U.S. hospitals went on a physician practice buying binge in the 1990s as a way to increase patient volume. That strategy turned out to be a prescription for financial disaster for Crouse and other hospitals.
Many hospitals lost money because they paid too much for practices and did not know how to manage them, according to Tom Dennison, a health care expert and professor at Syracuse University. “They gave physicians sweet deals, incurred huge capital debt and that was disastrous,” he said.
At one point, Crouse had eight primary care practices. It lost more than $7.5 million on them. That was one of the factors that drove Crouse into Chapter 11 bankruptcy in 2001. It subsequently sold off or closed the practices. St. Joseph’s and Community General also closed or sold some practices they bought.
Kronenberg said hospitals learned from their mistakes and now manage physician practices differently. Doctors who become employees now have financial incentives to keep them productive. “If they slack off or work less, that will compromise their salary,” he said.
Experts say they expect to see other area practices sell out.
“There are a couple other big practices that are shopping themselves around,” Dennison said.
He said the trend may bode well for patients if it means they get better care from a streamlined system and can avoid hospitalization or unnecessary emergency room visits.
St. Joseph’s Hospital Health Center is not actively looking to buy practices, said Kerri Ganci, a hospital spokeswoman. St. Joe’s already owns four primary care practices. “But we are hearing from physicians who want to be employed,” she said.
Community General is not looking to buy practices, said Tom Quinn, Community’s president and CEO. To position itself for the changes coming in health care, Community is seeking to merge with Upstate University Hospital.
“For a stand-alone hospital to take on the investment and management and risk of employing many physicians is a huge task, a huge investment and a huge risk,” Quinn said. “Hospitals here and elsewhere have failed at this before.

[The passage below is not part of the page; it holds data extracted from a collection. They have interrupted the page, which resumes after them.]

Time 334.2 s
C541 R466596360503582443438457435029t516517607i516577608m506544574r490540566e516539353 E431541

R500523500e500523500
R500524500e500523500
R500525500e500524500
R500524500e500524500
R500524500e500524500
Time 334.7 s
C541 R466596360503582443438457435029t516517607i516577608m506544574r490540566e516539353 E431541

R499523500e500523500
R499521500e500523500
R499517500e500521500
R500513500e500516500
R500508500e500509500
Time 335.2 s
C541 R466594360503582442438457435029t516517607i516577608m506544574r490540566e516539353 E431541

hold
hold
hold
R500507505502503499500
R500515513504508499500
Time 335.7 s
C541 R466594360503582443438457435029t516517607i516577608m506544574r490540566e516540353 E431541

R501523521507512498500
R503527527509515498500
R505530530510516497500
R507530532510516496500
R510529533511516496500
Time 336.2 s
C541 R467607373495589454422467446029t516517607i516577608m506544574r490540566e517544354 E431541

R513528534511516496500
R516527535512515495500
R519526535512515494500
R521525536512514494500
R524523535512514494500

That’s why we’re looking to develop initiatives with University Hospital, with its larger base, its broader specialty panel and its established employment opportunities, at the same time we continue to work with private practitioners.”
George Chapman, a Syracuse health care consultant, said hospitals are asking him to evaluate doctors’ practices as potential acquisition targets. He’s also hearing from practices considering selling out.

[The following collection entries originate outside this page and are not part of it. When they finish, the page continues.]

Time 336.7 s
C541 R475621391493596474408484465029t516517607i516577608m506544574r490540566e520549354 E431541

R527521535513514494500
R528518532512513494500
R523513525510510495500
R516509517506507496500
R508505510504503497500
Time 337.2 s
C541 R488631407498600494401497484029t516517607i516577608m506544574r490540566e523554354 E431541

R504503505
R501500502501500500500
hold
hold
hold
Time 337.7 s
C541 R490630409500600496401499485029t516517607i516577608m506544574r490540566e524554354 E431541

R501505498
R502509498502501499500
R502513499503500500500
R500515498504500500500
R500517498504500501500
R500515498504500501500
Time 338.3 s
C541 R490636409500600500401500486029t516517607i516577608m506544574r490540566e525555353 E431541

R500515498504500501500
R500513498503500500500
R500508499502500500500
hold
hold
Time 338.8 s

Interest in hospitals buying practices is particularly keen in rural one-hospital towns, where hospitals and private practices are finding it hard to recruit doctors, he said.
“They have to be on the same page when it comes to recruiting doctors,” Chapman said. “They cannot be seen as competitors.”
The trend also is being fueled by new doctors who would rather be employed than be partners in private practices, according to Chapman.
“They are looking for set hours and want to maintain a quality of life,” he said.
Declining insurance payments have made it less lucrative to be a partner in a private medical practice, he said. Doctors typically have to buy in to a practice to become a partner. They used to be able to recoup their money in one to three years, Chapman said. Now it takes much longer because of shrinking reimbursements. Many young doctors can make just as much money employed by a hospital, he said.
Hospitals getting into the physician practice acquisition game are a lot smarter now because they learned from the mistakes made in the 1990s, according to Chapman.
“They seem to be doing it now for the right reasons,” he said.
Kronenberg said Crouse may buy other practices, but it will proceed with caution.
“We want to get this right,” Kronenberg said. “We don’t want to do too many different things at the same time.”